You are viewing a plain text version of this content. The canonical link for it is here.
Posted to dev@nifi.apache.org by Mike Thomsen <mi...@gmail.com> on 2019/07/28 14:19:54 UTC

Record path API chooses CHOICE[STRING, RECORD] when the field is missing

I have a simple avro schema in a test case that looks like this:

{
    "type": "record",
    "name": "PersonRecord",
    "fields": [
        { "name": "firstName", "type": "string" },
        { "name": "lastName", "type": "string" },
        { "name": "creationDateTime", "type": [ "null", "type": "long",
"logicalType": "timestamp-millis" }]
    ]
}

Then I try something like this...

RecordPath path = recordPathCache.getCompiled("/creationDateTime");
RecordPathResult rp = path.evaluate(targetRecord);
Optional<FieldValue> nodeField = rp.getSelectedFields().findFirst();

if (!nodeField.isPresent()) {
    throw new ProcessException("...");
}

FieldValue fieldValue = nodeField.get();
//fieldValue.getField() is a Choice of String, Record

Is there a way to get the correct field type here?
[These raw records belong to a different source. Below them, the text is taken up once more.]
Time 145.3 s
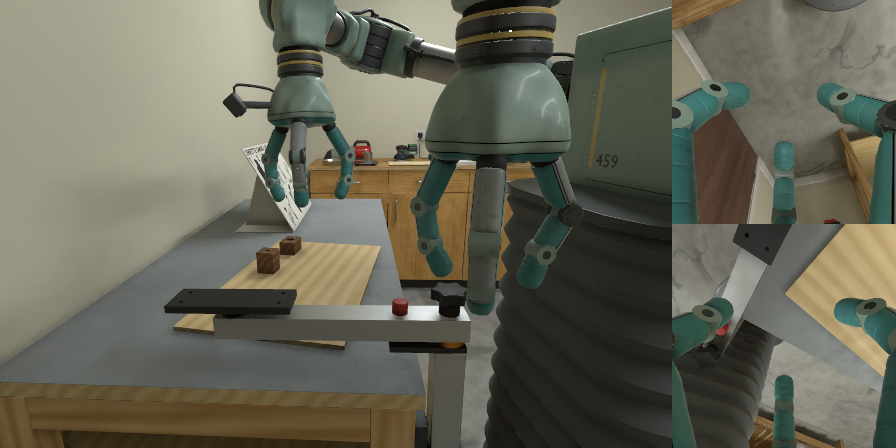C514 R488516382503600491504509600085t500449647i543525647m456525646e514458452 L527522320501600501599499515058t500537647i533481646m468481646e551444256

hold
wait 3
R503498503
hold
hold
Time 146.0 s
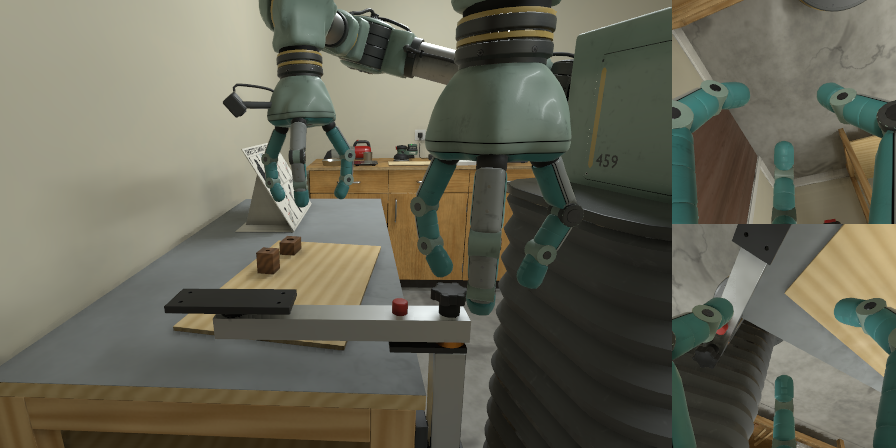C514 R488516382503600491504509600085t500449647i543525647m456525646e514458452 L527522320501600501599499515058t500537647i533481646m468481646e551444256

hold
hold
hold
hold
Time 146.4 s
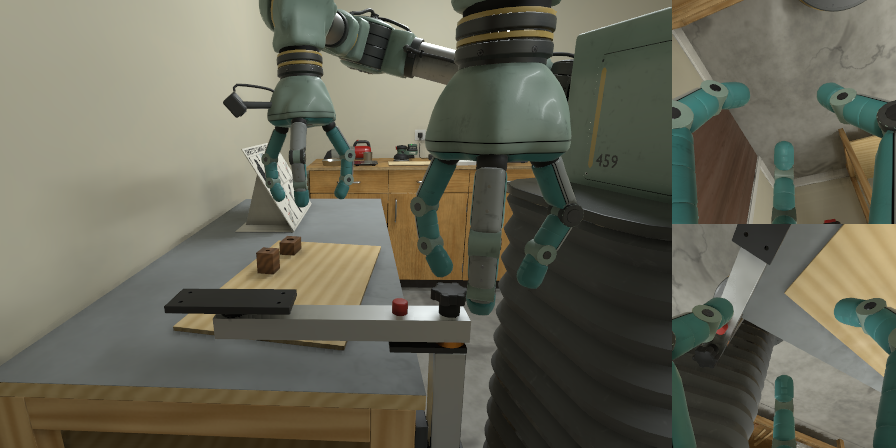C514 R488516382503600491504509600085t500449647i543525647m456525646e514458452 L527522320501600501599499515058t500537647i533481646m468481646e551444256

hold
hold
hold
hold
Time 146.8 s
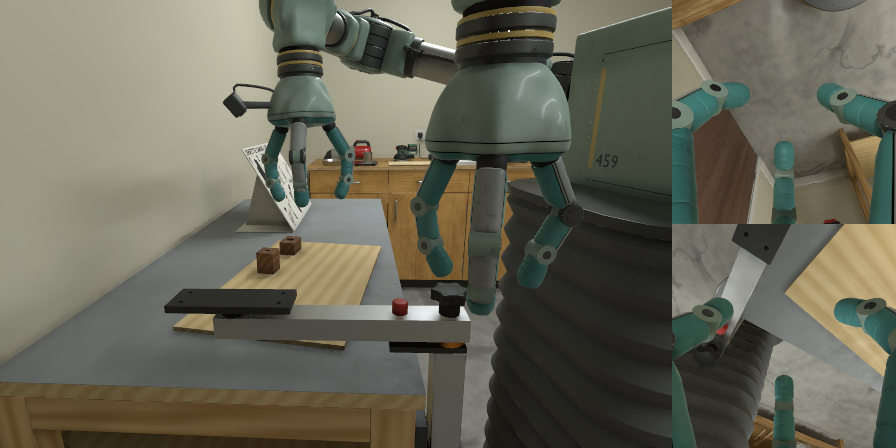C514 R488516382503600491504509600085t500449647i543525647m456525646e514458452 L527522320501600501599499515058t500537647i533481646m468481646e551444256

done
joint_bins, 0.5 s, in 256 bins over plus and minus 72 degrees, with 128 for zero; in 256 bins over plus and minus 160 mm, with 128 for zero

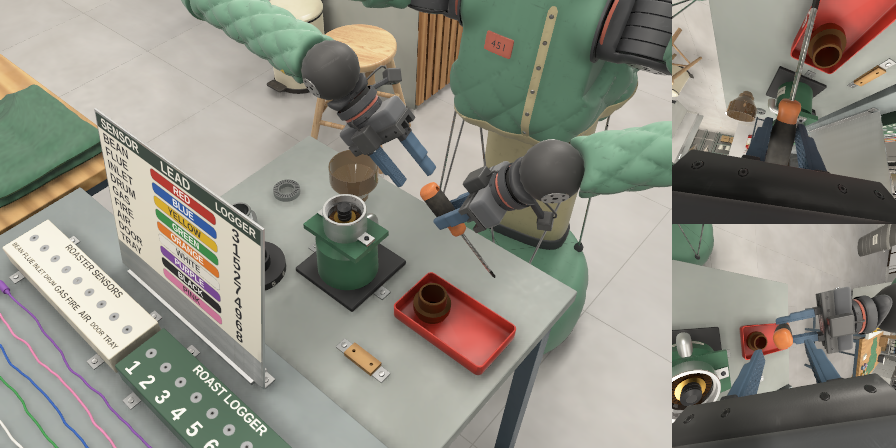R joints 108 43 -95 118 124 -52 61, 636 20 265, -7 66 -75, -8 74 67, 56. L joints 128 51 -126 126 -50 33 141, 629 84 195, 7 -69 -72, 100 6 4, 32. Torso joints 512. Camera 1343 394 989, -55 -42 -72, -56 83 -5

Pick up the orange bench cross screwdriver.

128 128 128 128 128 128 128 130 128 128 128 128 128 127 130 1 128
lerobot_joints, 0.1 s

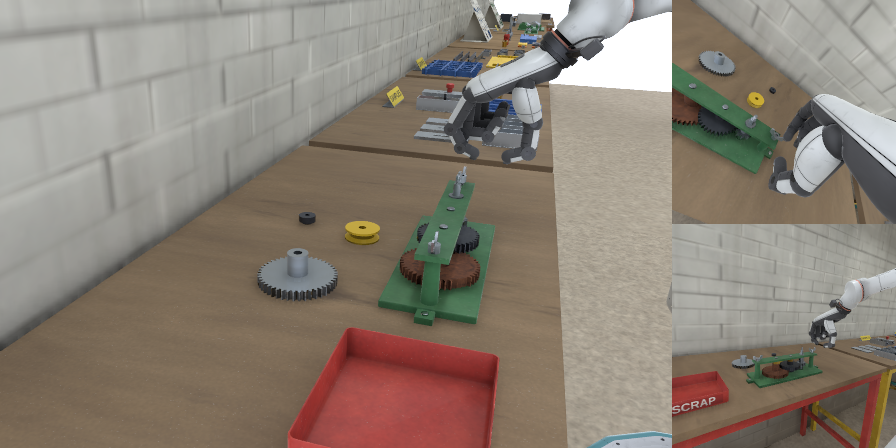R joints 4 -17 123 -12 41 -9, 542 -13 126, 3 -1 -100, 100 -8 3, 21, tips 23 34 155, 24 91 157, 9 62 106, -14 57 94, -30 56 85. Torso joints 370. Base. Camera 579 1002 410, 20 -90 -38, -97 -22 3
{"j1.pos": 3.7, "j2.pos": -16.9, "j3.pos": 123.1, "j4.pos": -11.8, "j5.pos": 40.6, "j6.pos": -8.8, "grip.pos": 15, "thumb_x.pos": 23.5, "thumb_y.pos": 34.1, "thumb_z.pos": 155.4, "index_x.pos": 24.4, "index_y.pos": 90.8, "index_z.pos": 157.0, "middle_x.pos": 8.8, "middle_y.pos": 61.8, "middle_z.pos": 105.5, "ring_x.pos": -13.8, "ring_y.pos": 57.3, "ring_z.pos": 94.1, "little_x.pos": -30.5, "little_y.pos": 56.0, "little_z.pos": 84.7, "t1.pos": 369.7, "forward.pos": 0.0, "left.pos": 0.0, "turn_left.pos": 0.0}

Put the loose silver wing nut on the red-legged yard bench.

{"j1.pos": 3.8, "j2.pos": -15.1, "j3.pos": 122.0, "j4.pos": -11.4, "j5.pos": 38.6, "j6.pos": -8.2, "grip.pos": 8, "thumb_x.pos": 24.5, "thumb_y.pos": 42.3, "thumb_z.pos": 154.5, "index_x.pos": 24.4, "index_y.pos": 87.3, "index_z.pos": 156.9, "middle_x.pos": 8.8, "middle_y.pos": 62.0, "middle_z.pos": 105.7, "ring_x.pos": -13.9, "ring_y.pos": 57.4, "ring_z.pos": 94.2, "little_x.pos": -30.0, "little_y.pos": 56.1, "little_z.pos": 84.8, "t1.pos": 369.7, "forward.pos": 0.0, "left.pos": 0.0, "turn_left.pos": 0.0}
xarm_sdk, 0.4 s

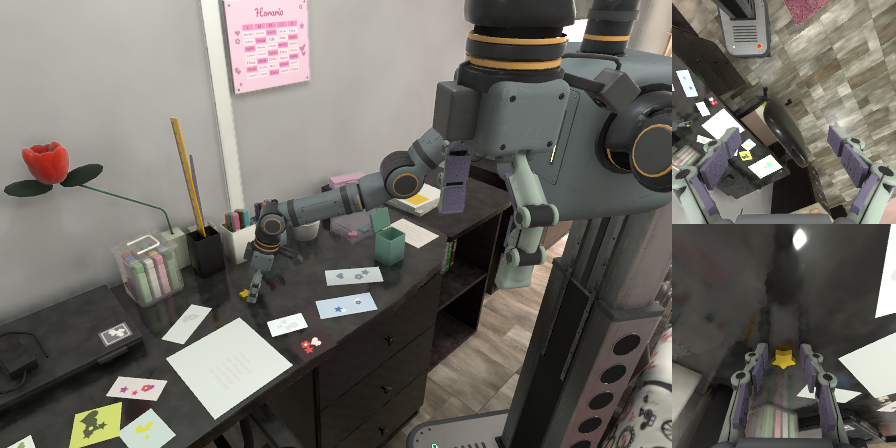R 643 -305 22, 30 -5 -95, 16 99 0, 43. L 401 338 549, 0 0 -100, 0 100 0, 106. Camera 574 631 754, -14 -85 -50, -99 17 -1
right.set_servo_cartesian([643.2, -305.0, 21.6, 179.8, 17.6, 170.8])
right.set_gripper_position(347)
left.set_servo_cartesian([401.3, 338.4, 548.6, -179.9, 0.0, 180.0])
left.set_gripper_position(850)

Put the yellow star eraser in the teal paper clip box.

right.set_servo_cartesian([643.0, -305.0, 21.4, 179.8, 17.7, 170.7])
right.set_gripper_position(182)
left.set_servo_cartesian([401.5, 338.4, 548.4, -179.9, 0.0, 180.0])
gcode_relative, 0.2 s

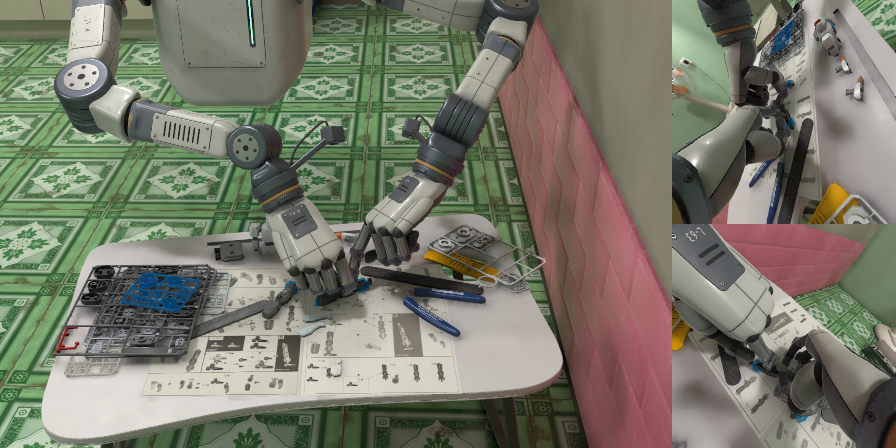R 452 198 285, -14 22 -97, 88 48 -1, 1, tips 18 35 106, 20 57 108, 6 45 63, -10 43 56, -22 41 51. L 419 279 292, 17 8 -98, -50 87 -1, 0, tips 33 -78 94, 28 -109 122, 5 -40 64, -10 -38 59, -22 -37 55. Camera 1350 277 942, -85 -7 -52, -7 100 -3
I assume that
Choice[String, Record] default here was done to facilitate schema inference.

Thanks,

Mike

Re: Record path API chooses CHOICE[STRING, RECORD] when the field is missing

Posted by Mike Thomsen <mi...@gmail.com>.
It was JsonTreeReader.

Thanks,

Mike

On Mon, Jul 29, 2019 at 3:36 PM Mark Payne <ma...@hotmail.com> wrote:

> Mike,
>
> What Record Reader is being used here? The problem appears to be due to
> the Record Reader itself assigning that as the field type.
>
> I created a dummy unit test to verify the RecordPath stuff is correct:
>
>
> @Test
> public void testFromEmail() {
>     final List<RecordField> fields = new ArrayList<>();
>     fields.add(new RecordField("firstName",
> RecordFieldType.STRING.getDataType()));
>     fields.add(new RecordField("lastName",
> RecordFieldType.STRING.getDataType()));
>     fields.add(new RecordField("creationDateTime",
> RecordFieldType.TIMESTAMP.getDataType(), true));
>     final RecordSchema schema = new SimpleRecordSchema(fields);
>
>     final Map<String, Object> values = new HashMap<>();
>     values.put("firstName", "John");
>     values.put("lastName", "Doe");
>     values.put("creationDateTime", new
> Timestamp(System.currentTimeMillis()));
>     final Record record = new MapRecord(schema, values);
>
>     final Optional<FieldValue> optionalFieldValue =
> RecordPath.compile("/creationDateTime").evaluate(record).getSelectedFields().findFirst();
>     final FieldValue fieldValue = optionalFieldValue.get();
>     System.out.println(fieldValue.getField());
> }
>
> Which prints out the correct field type:
>
> RecordField[name=creationDateTime, dataType=TIMESTAMP:yyyy-MM-dd HH:mm:ss,
> nullable=true]
>
> So I presume the Record Reader may not be properly applying the schema to
> the Record that it returns.
>
> Thanks
> -Mark
>
> On Jul 28, 2019, at 10:19 AM, Mike Thomsen <mikerthomsen@gmail.com<mailto:
> mikerthomsen@gmail.com>> wrote:
>
> I have a simple avro schema in a test case that looks like this:
>
> {
>    "type": "record",
>    "name": "PersonRecord",
>    "fields": [
>        { "name": "firstName", "type": "string" },
>        { "name": "lastName", "type": "string" },
>        { "name": "creationDateTime", "type": [ "null", "type": "long",
> "logicalType": "timestamp-millis" }]
>    ]
> }
>
> Then I try something like this...
>
> RecordPath path = recordPathCache.getCompiled("/creationDateTime");
> RecordPathResult rp = path.evaluate(targetRecord);
> Optional<FieldValue> nodeField = rp.getSelectedFields().findFirst();
>
> if (!nodeField.isPresent()) {
>    throw new ProcessException("...");
> }
>
> FieldValue fieldValue = nodeField.get();
> //fieldValue.getField() is a Choice of String, Record
>
> Is there a way to get the correct field type here? I assume that
> Choice[String, Record] default here was done to facilitate schema
> inference.
>
> Thanks,
>
> Mike
>
>

Re: Record path API chooses CHOICE[STRING, RECORD] when the field is missing

Posted by Mark Payne <ma...@hotmail.com>.
Mike,

What Record Reader is being used here? The problem appears to be due to the Record Reader itself assigning that as the field type.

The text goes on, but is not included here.